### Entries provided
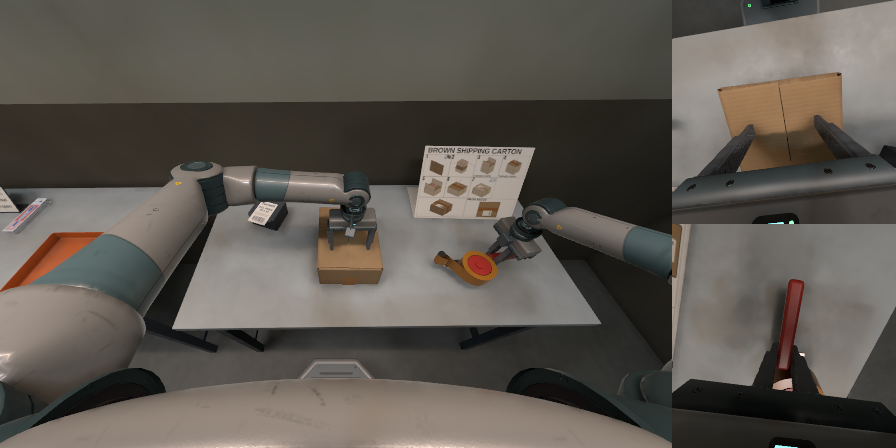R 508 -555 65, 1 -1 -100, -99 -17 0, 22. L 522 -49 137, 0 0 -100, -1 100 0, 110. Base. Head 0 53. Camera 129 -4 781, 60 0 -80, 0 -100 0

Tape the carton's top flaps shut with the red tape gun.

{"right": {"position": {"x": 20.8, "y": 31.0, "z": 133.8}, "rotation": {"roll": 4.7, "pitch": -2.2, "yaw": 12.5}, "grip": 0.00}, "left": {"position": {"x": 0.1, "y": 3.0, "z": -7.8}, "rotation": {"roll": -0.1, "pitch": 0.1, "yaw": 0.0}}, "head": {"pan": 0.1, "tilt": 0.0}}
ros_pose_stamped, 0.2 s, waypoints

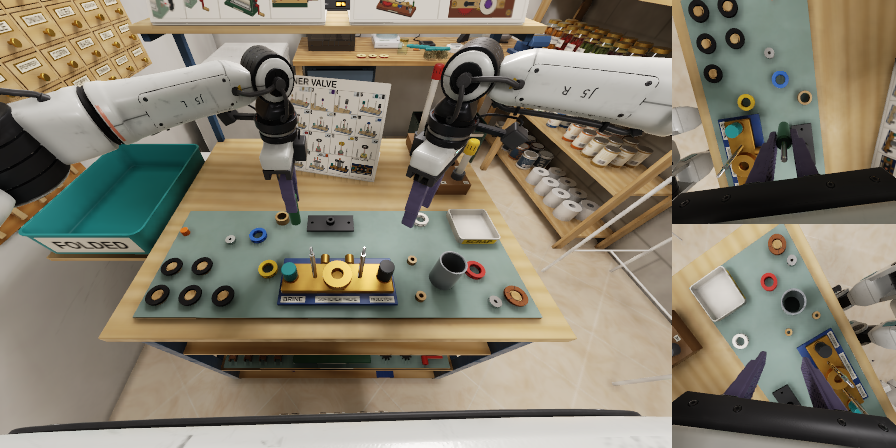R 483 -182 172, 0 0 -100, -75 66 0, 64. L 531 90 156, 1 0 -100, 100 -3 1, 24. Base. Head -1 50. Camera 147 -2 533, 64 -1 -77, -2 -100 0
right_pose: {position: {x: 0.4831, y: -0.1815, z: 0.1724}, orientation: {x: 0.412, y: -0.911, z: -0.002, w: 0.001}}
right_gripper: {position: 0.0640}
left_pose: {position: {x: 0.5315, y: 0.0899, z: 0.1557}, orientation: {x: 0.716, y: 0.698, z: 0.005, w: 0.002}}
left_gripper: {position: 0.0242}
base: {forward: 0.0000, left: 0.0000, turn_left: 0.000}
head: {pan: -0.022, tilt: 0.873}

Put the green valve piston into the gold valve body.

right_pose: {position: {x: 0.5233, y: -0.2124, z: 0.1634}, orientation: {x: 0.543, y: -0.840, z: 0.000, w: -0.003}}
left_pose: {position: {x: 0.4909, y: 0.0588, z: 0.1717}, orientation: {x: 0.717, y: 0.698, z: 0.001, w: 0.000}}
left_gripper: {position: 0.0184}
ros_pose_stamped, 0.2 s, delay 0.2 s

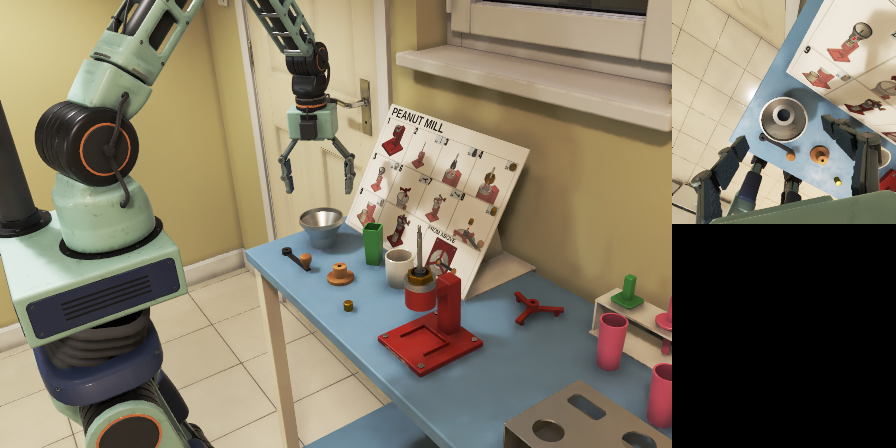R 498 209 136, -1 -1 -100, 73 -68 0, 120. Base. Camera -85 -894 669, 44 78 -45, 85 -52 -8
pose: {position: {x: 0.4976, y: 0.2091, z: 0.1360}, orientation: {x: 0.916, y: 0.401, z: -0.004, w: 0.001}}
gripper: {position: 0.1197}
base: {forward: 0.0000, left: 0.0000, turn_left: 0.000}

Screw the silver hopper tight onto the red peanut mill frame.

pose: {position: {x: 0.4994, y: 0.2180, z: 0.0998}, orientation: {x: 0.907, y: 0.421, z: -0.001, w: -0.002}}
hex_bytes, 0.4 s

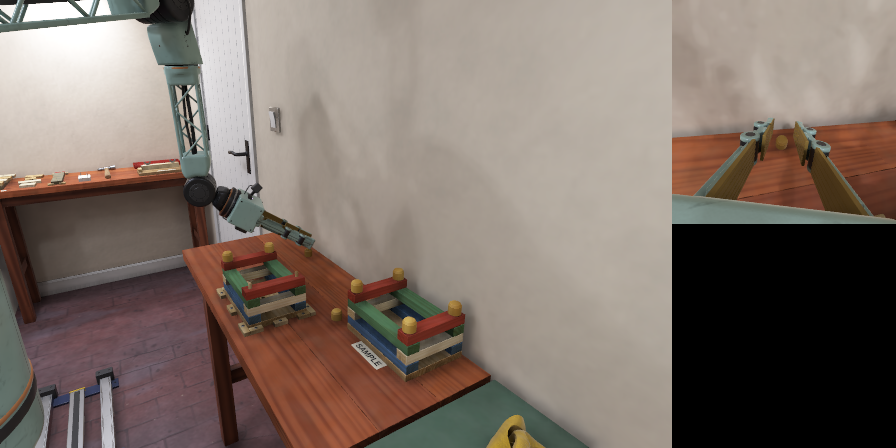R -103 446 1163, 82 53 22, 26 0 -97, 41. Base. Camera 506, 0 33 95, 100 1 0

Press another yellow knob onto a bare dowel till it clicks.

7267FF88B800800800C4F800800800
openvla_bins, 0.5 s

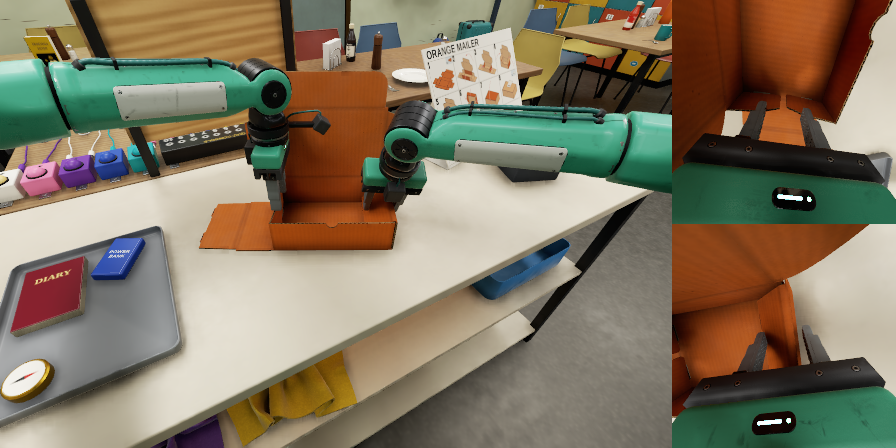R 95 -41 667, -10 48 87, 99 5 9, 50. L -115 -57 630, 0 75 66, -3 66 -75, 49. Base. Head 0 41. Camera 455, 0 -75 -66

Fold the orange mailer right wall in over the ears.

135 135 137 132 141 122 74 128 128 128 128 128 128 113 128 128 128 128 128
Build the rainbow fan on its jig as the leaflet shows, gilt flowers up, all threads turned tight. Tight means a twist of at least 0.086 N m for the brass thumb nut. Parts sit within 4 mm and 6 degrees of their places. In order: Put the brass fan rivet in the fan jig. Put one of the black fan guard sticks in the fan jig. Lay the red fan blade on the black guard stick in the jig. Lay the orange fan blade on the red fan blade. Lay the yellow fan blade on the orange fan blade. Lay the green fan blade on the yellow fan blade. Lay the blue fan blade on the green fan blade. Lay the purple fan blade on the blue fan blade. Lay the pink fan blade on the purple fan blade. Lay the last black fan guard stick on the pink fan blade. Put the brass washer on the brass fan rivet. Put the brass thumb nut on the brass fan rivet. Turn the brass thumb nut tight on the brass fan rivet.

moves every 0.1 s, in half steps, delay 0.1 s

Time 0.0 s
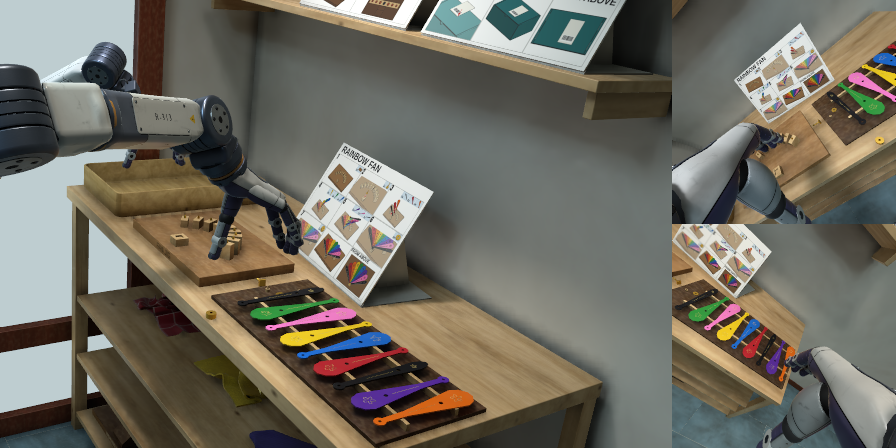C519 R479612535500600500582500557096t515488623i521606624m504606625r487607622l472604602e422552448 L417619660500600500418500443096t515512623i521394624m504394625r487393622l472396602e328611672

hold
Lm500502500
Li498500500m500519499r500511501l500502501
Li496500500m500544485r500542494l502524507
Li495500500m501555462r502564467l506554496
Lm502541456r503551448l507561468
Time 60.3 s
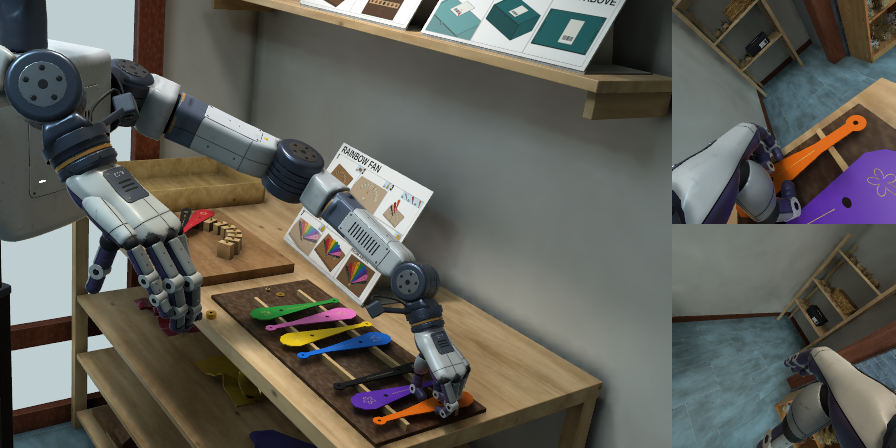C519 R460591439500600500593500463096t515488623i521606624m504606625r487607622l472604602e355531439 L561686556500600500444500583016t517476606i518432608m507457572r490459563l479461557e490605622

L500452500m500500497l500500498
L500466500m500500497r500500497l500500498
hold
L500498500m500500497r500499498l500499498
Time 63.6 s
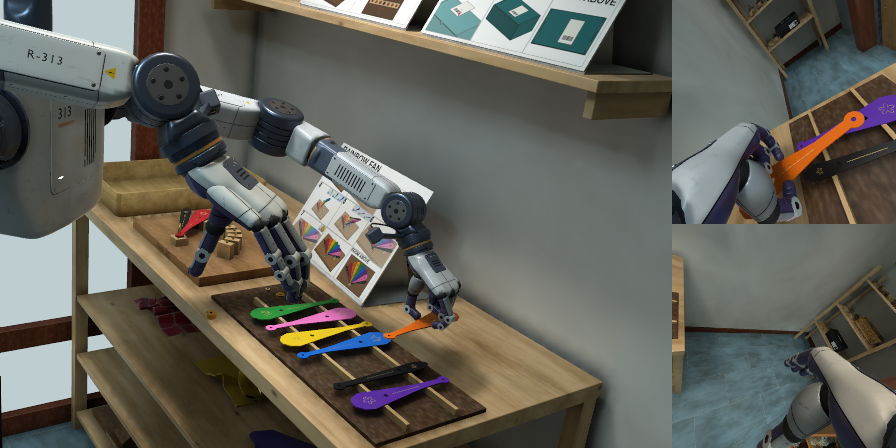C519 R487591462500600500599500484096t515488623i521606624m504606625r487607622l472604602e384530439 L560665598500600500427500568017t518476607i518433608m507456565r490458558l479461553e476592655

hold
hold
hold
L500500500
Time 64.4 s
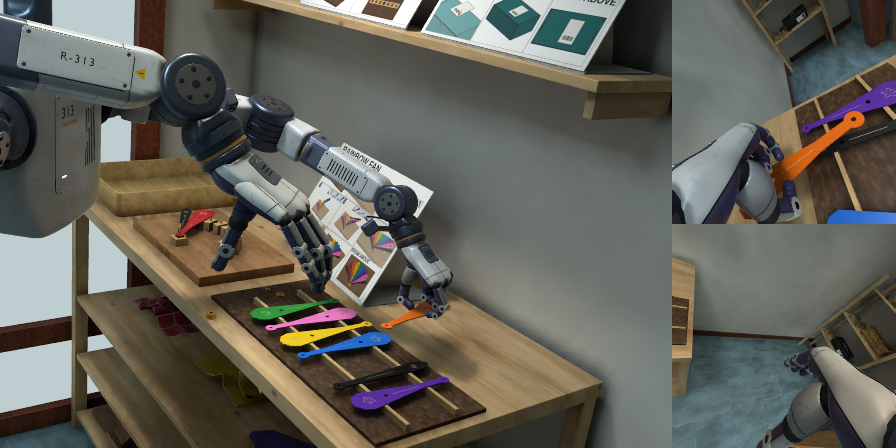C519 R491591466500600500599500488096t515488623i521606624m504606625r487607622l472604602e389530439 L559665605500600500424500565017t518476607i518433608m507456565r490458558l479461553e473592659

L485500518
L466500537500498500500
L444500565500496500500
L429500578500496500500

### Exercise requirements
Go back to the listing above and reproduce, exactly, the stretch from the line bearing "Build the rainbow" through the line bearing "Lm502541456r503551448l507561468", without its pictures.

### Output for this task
Build the rainbow fan on its jig as the leaflet shows, gilt flowers up, all threads turned tight. Tight means a twist of at least 0.086 N m for the brass thumb nut. Parts sit within 4 mm and 6 degrees of their places. In order: Put the brass fan rivet in the fan jig. Put one of the black fan guard sticks in the fan jig. Lay the red fan blade on the black guard stick in the jig. Lay the orange fan blade on the red fan blade. Lay the yellow fan blade on the orange fan blade. Lay the green fan blade on the yellow fan blade. Lay the blue fan blade on the green fan blade. Lay the purple fan blade on the blue fan blade. Lay the pink fan blade on the purple fan blade. Lay the last black fan guard stick on the pink fan blade. Put the brass washer on the brass fan rivet. Put the brass thumb nut on the brass fan rivet. Turn the brass thumb nut tight on the brass fan rivet.

moves every 0.1 s, in half steps, delay 0.1 s

Time 0.0 s
C519 R479612535500600500582500557096t515488623i521606624m504606625r487607622l472604602e422552448 L417619660500600500418500443096t515512623i521394624m504394625r487393622l472396602e328611672

hold
Lm500502500
Li498500500m500519499r500511501l500502501
Li496500500m500544485r500542494l502524507
Li495500500m501555462r502564467l506554496
Lm502541456r503551448l507561468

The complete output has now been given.